Fue de las primeras iglesias romanas del Renacimiento, es del siglo XIV. Los Agustinos que oficiaban misas en la iglesia de San Trifone in Posterula, decidieron construir su propio convento dedicado a San Agustín. La primera construcción fue creando una iglesia más pequeña, pero al no poder dar cabida a toda la comunidad, años más tarde, entre 1479 y 1483, la reformaron construyendo la escalinata y subiéndole del nivel de la calle. Cuando lleguéis a la plaza en donde se encuentra, vais a quedar sorprendidos al encontraros con la fachada de la basílica en lo alto que aparece de repente.

En la tumba de Santa Mónica, está colgada una de las obras más discutidas del genial Caravaggio, sobre todo, por el mensaje que ofrece en este lienzo y que es poco frecuente en sus obras. Es importante saber que la pintura es del año 1603, muy cerca de la Roma Contrarreformista. Ese año, se celebraba el jubileo, y se dice que, acudieron a Roma más de un millón de peregrinos. Por la época, se pidió a los artistas que favorecieran el culto a la virgen y así lo hizo pero, mostrando a dos peregrinos con los pies sucios como signo de haber recorrido un largo y duro camino. Se dice que quien posó para el autor, era una mujer llamada Lena, cortesana y amiga del pintor. La obra se llama “La Virgen de los Peregrinos”.

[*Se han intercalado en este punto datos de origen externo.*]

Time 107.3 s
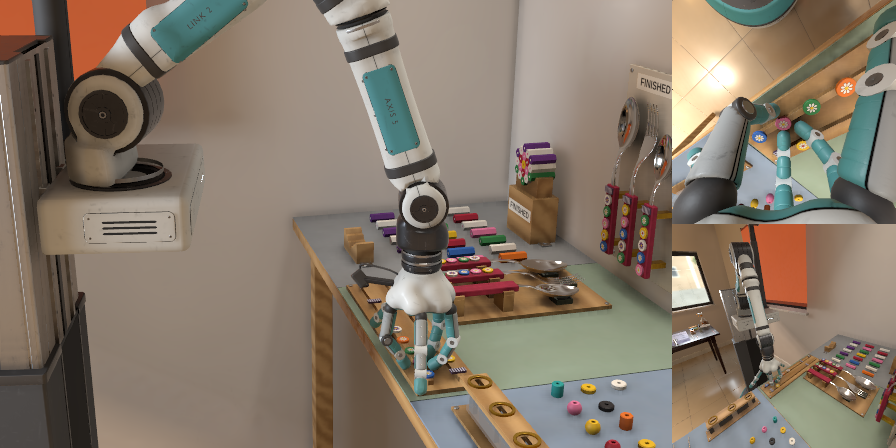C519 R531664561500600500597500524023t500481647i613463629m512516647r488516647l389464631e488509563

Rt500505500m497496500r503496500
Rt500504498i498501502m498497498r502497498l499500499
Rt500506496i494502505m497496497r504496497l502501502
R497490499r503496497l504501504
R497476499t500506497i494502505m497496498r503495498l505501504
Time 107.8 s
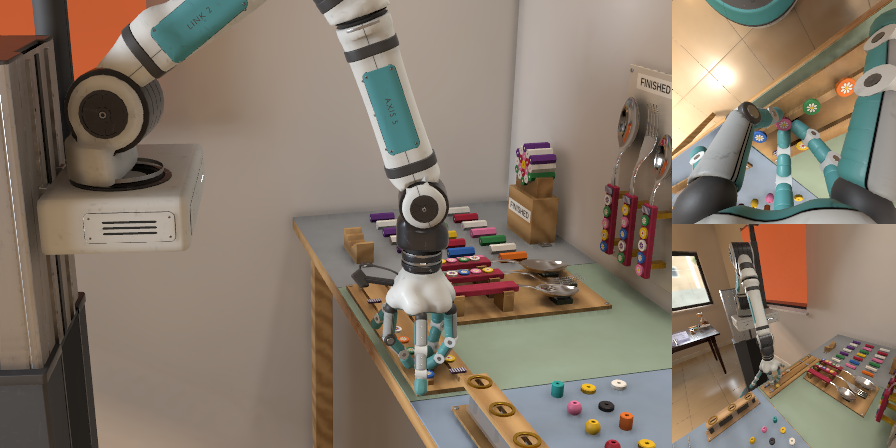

Iglesia de San Agustín (Chiesa di San Agostino)
Iglesia de San Agustín (Chiesa di San Agostino) FOTO: Alicia Romay

10.- Basílica de Santa Práxedes (Basilica di Santa Prassede)

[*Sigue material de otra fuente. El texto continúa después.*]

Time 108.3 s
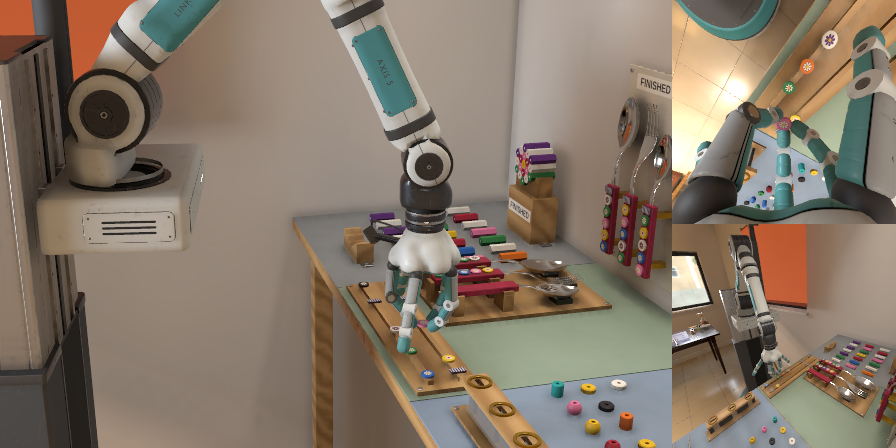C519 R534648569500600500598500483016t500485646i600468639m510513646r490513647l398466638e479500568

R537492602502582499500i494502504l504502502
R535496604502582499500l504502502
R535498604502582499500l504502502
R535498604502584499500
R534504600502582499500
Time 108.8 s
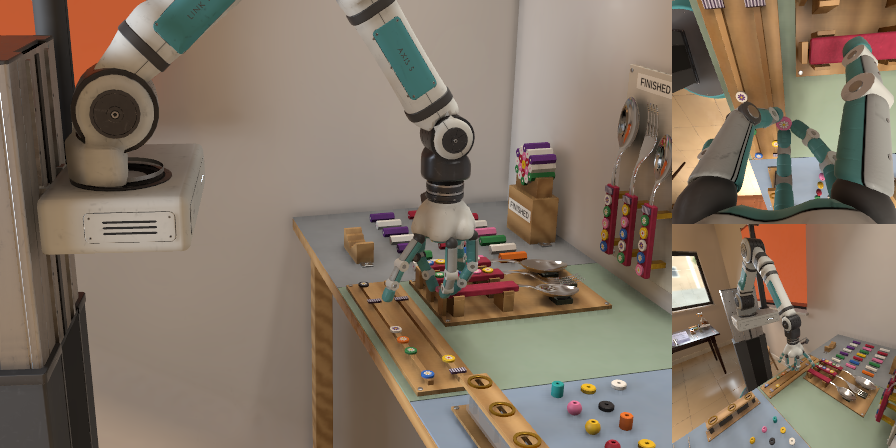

Quiero terminar este artículo dedicado a las iglesias que son imprescindibles de visitar en Roma, con esta basílica tan poco conocida y que está ubicada en un rincón que seguramente sin esta referencia, no iríais. Merece la pena descubrirla.

Muy, pero muy cerca de la Basílica Papal de Santa María Mayor, a media calle, en un callejoncito, se encuentra esta preciosidad de iglesia. Es encontrarse de repente, con una joya que por su estructura externa no dice nada y por dentro es de no creérselo.

Su nombre lleva el nombre de la hija del senador romano Pudente, discípulo de San Pablo. Era hermana de Santa Pudenciana. La leyenda cuenta que a las dos hermanas las asesinaron porque se dedicaron a enterrar a los mártires de las persecuciones de Antonino Pío en los pozos ubicados en las tierras propiedad de su padre. Otra creencia relacionada con esta iglesia es que la larga mesa de mármol situada a la izquierda de la nave, servía de lecho al santo que allí dormía en penitencia, mientras que la urna colocada bajo el dintel de la entrada, contiene los huesos de San Valentín, protector de amantes.

Basílica de Santa Práxedes (Basilica di Santa Prassede)
Basílica de Santa Práxedes (Basilica di Santa Prassede) FOTO: Alicia Romay

En cada iglesia en Roma, hay tantas y tantas historias, tantas y tantas leyendas... Cada una tiene su arte y cada una guarda sus tesoros. Seguir descubriéndolas es un deseo permanente, desde las basílicas más importantes hasta las más pequeñas iglesias y capillas escondidas en espacios poco frecuentados.